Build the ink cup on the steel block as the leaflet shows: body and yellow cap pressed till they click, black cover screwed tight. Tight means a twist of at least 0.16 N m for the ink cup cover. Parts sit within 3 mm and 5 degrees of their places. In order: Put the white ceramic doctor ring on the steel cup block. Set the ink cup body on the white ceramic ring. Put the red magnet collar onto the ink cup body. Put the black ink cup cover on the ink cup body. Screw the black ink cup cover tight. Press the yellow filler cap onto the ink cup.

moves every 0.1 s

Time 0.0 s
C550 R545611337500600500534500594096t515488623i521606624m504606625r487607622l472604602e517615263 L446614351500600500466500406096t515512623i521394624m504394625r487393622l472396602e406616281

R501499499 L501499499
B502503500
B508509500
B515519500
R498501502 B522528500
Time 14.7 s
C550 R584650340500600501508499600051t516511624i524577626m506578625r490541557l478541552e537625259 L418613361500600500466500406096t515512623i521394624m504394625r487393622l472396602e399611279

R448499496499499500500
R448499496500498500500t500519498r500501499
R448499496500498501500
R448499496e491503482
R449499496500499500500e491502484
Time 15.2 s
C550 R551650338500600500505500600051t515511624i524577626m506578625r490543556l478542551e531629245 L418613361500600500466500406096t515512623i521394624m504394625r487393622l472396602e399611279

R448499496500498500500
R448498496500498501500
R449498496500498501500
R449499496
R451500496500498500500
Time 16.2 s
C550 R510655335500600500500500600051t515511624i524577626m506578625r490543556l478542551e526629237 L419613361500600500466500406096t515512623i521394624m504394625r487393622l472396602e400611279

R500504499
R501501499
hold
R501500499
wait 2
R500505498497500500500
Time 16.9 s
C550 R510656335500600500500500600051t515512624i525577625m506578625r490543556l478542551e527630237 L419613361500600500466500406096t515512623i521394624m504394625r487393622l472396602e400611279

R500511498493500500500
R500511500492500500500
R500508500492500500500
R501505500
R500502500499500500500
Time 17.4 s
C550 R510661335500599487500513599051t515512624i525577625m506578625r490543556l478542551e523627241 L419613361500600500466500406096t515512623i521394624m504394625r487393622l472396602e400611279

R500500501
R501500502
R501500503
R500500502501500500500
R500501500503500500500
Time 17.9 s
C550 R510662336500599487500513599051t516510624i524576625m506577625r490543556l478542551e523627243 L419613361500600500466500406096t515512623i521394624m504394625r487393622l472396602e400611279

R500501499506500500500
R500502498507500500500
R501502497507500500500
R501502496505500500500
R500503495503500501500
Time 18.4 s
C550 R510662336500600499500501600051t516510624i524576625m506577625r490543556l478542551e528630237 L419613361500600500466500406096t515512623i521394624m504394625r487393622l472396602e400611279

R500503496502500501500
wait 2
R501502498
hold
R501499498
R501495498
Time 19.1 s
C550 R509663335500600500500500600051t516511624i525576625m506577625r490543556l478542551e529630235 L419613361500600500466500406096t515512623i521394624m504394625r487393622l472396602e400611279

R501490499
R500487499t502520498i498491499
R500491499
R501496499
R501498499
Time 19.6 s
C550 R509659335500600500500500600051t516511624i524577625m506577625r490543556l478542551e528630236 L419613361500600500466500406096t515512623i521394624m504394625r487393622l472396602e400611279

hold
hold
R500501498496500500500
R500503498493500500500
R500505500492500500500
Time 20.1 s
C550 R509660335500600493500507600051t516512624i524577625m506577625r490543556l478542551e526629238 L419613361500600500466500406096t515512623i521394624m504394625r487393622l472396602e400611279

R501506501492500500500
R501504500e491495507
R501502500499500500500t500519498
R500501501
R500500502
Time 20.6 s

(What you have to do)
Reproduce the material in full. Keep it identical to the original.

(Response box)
Build the ink cup on the steel block as the leaflet shows: body and yellow cap pressed till they click, black cover screwed tight. Tight means a twist of at least 0.16 N m for the ink cup cover. Parts sit within 3 mm and 5 degrees of their places. In order: Put the white ceramic doctor ring on the steel cup block. Set the ink cup body on the white ceramic ring. Put the red magnet collar onto the ink cup body. Put the black ink cup cover on the ink cup body. Screw the black ink cup cover tight. Press the yellow filler cap onto the ink cup.

moves every 0.1 s

Time 0.0 s
C550 R545611337500600500534500594096t515488623i521606624m504606625r487607622l472604602e517615263 L446614351500600500466500406096t515512623i521394624m504394625r487393622l472396602e406616281

R501499499 L501499499
B502503500
B508509500
B515519500
R498501502 B522528500
Time 14.7 s
C550 R584650340500600501508499600051t516511624i524577626m506578625r490541557l478541552e537625259 L418613361500600500466500406096t515512623i521394624m504394625r487393622l472396602e399611279

R448499496499499500500
R448499496500498500500t500519498r500501499
R448499496500498501500
R448499496e491503482
R449499496500499500500e491502484
Time 15.2 s
C550 R551650338500600500505500600051t515511624i524577626m506578625r490543556l478542551e531629245 L418613361500600500466500406096t515512623i521394624m504394625r487393622l472396602e399611279

R448499496500498500500
R448498496500498501500
R449498496500498501500
R449499496
R451500496500498500500
Time 16.2 s
C550 R510655335500600500500500600051t515511624i524577626m506578625r490543556l478542551e526629237 L419613361500600500466500406096t515512623i521394624m504394625r487393622l472396602e400611279

R500504499
R501501499
hold
R501500499
wait 2
R500505498497500500500
Time 16.9 s
C550 R510656335500600500500500600051t515512624i525577625m506578625r490543556l478542551e527630237 L419613361500600500466500406096t515512623i521394624m504394625r487393622l472396602e400611279

R500511498493500500500
R500511500492500500500
R500508500492500500500
R501505500
R500502500499500500500
Time 17.4 s
C550 R510661335500599487500513599051t515512624i525577625m506578625r490543556l478542551e523627241 L419613361500600500466500406096t515512623i521394624m504394625r487393622l472396602e400611279

R500500501
R501500502
R501500503
R500500502501500500500
R500501500503500500500
Time 17.9 s
C550 R510662336500599487500513599051t516510624i524576625m506577625r490543556l478542551e523627243 L419613361500600500466500406096t515512623i521394624m504394625r487393622l472396602e400611279

R500501499506500500500
R500502498507500500500
R501502497507500500500
R501502496505500500500
R500503495503500501500
Time 18.4 s
C550 R510662336500600499500501600051t516510624i524576625m506577625r490543556l478542551e528630237 L419613361500600500466500406096t515512623i521394624m504394625r487393622l472396602e400611279

R500503496502500501500
wait 2
R501502498
hold
R501499498
R501495498
Time 19.1 s
C550 R509663335500600500500500600051t516511624i525576625m506577625r490543556l478542551e529630235 L419613361500600500466500406096t515512623i521394624m504394625r487393622l472396602e400611279

R501490499
R500487499t502520498i498491499
R500491499
R501496499
R501498499
Time 19.6 s
C550 R509659335500600500500500600051t516511624i524577625m506577625r490543556l478542551e528630236 L419613361500600500466500406096t515512623i521394624m504394625r487393622l472396602e400611279

hold
hold
R500501498496500500500
R500503498493500500500
R500505500492500500500
Time 20.1 s
C550 R509660335500600493500507600051t516512624i524577625m506577625r490543556l478542551e526629238 L419613361500600500466500406096t515512623i521394624m504394625r487393622l472396602e400611279

R501506501492500500500
R501504500e491495507
R501502500499500500500t500519498
R500501501
R500500502
Time 20.6 s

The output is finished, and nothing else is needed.